Clinical Characteristics and Outcome of Immunoglobulin M-Related Disorders

We analyzed the clinical features and prognostic factors for transformation of immunoglobulin M-related disorders (IgM-RDs) to malignant lymphoproliferative disease (MLD) in 83 patients with IgM-RDs. We studied 19 patients with type I cryoglobulinemias, 56 patients with type II cryoglobulinemias, 5 patients with peripheral neuropathies (PNs), and 3 patients with idiopathic thrombocytopenic purpuras. Fourteen patients with cryoglobulinemias presented with mild to moderate hepatomegaly with or without splenomegaly. Fourteen patients with type II cryoglobulinemias had arthralgias and/or vascular purpura (12 receiving corticosteroids), and 7 presented with PN. These latter patients and those with PNs without cryoglobulinemia were treated with steroids, cyclophosphamide, or polychemotherapy with/without plasma-exchange. Cumulative probability of evolution to MLD at 5 years was 15% (95% CI; 5%-25%). At a median of 62 months (12-195 months), 8 cases of IgM-RDs (8.4%) evolved to overt Waldenström's macroglobulinemia (n = 6), 1 case to non-Hodgkin's lymphoma, and 1 case to B-cell chronic lymphocytic leukemia.
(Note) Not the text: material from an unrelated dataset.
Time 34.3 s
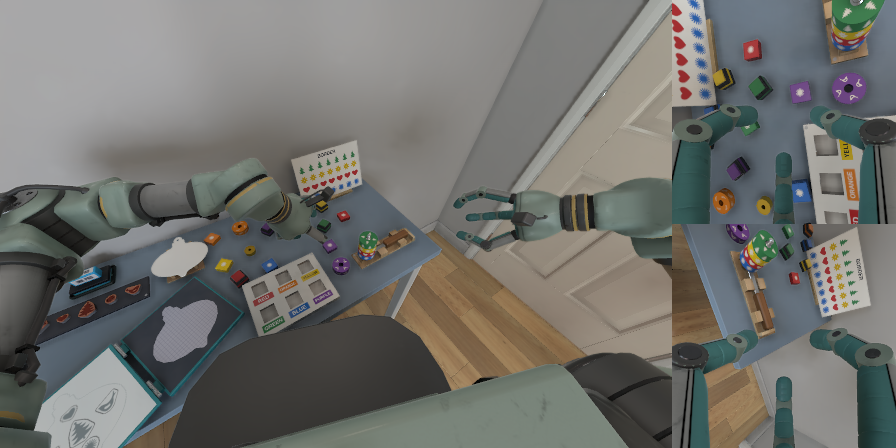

At univariate analysis, male sex (P = 0.02), IgM level ≥ 3 g/dL (P < 0.0001), detectable Bence Jones proteinuria (P = 0.0005), lymphocytosis (P = 0.049), and high erythrocyte sedimentation rate (P = 0.003) significantly correlated with the evolution risk. Age, blood cell counts, β2-microglobulin level, degree of marrow lymphoplasmacytic infiltration, type of cryoglobulinemia, and hepatitis C virus positivity did not correlate with transformation. Although IgM-RDs represent a distinct clinical entity frequently requiring treatment in view of the IgM-related symptoms, their evolution probability and prognostic factors for malignant transformation seem to widely overlap those described for asymptomatic IgM monoclonal gammopathies.